From Mac to Linux: Web Development with Linux

From Mac to Linux: Web Development with Linux

As I promised to write more about my experience with Linux as my replacement for a Mac, here is my experience with developing web apps on Linux.

It’s almost ridiculous how easy web development on Linux is. All the tools are a simple “apt install” command away. If not, most vendors outline how to add their repository and then issue an “apt install” command.

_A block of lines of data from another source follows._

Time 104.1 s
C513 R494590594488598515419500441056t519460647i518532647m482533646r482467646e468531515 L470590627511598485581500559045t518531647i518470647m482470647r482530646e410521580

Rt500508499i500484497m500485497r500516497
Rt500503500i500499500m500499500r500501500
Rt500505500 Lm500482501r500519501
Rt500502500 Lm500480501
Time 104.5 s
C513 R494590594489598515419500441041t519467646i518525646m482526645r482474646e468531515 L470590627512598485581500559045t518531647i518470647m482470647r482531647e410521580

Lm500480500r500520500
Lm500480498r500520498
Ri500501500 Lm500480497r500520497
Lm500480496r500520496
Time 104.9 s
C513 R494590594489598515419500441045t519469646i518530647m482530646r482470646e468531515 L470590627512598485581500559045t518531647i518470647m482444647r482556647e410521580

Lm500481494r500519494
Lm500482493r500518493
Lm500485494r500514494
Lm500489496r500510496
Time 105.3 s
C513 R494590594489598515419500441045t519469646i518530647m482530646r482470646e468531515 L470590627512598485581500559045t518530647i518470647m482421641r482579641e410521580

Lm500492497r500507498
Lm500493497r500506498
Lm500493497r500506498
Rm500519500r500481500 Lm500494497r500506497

Thus, installing MongoDB, Elasticsearch and MySQL takes you literally a few minutes. Same applies to nodejs (my weapon of choice for web apps). You either have the option to get node from nodejs.org or install nvm (node version manager) which allows you to run different versions of node, e.g. if your production environment runs on node 4.x but you want to get ready for node 6.x. With nvm installed you can painlessly switch between versions with a single command, i.e. “nvm use 6” or “nvm use 4”.

Also, for editing code you have a plethora of options. Some of those editors, are Linux only. Hence I’ll only list my experience with the ones that are available on macOS as well.

Vim
People either love or hate vim. Personally, I love the power of vim, and I tend to use vim and sublime text together (Honestly, I sometimes get confused with all the shortcuts). On Linux I use vim more as it just works better. On the mac, it’s sometimes a bit a sluggish experience. Obviously, though with some tweaks, vim runs perfectly on Linux.

Sublime Text 3
This is my go-to editor. It’s extremely fast, comes with a lot of options and the vast amount of packages lets you tailor the editor for your needs. If vim is not your thing (I don’t blame you) then give Sublime Text 3 a chance. It really is one of the best editors out there. As Sublime Text 3 is available on Linux, Windows and macOS it’s quite easy to have the same environment setup on all of them.

Atom
I don’t know what it is, but I never really got the hang of Atom. Yes, it’s open source and it looks nice, but it is just so slow. Even on Linux, Atom is the slowest compared to vim and Sublime Text 3. Options are endless and there is a vibrant community and you can find just about any package. I’ve configured Atom to work the same as vim and Sublime Text 3, but I still use Sublime Text 3 and vim more. It’s a nice editor, but as mentioned, there is something that doesn’t work for me.

So there you have it. Personally, I couldn’t be happier with using Linux for web development.